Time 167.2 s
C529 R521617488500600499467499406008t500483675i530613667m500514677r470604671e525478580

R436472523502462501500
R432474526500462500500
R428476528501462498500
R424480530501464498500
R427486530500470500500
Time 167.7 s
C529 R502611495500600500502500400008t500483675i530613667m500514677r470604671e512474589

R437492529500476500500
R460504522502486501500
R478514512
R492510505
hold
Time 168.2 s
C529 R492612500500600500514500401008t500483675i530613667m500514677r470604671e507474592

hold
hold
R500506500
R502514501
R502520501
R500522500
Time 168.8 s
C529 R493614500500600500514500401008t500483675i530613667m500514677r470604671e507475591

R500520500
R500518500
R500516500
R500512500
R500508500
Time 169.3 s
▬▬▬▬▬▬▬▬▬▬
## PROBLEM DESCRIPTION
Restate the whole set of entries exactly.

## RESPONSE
Time 167.2 s
C529 R521617488500600499467499406008t500483675i530613667m500514677r470604671e525478580

R436472523502462501500
R432474526500462500500
R428476528501462498500
R424480530501464498500
R427486530500470500500
Time 167.7 s
C529 R502611495500600500502500400008t500483675i530613667m500514677r470604671e512474589

R437492529500476500500
R460504522502486501500
R478514512
R492510505
hold
Time 168.2 s
C529 R492612500500600500514500401008t500483675i530613667m500514677r470604671e507474592

hold
hold
R500506500
R502514501
R502520501
R500522500
Time 168.8 s
C529 R493614500500600500514500401008t500483675i530613667m500514677r470604671e507475591

R500520500
R500518500
R500516500
R500512500
R500508500
Time 169.3 s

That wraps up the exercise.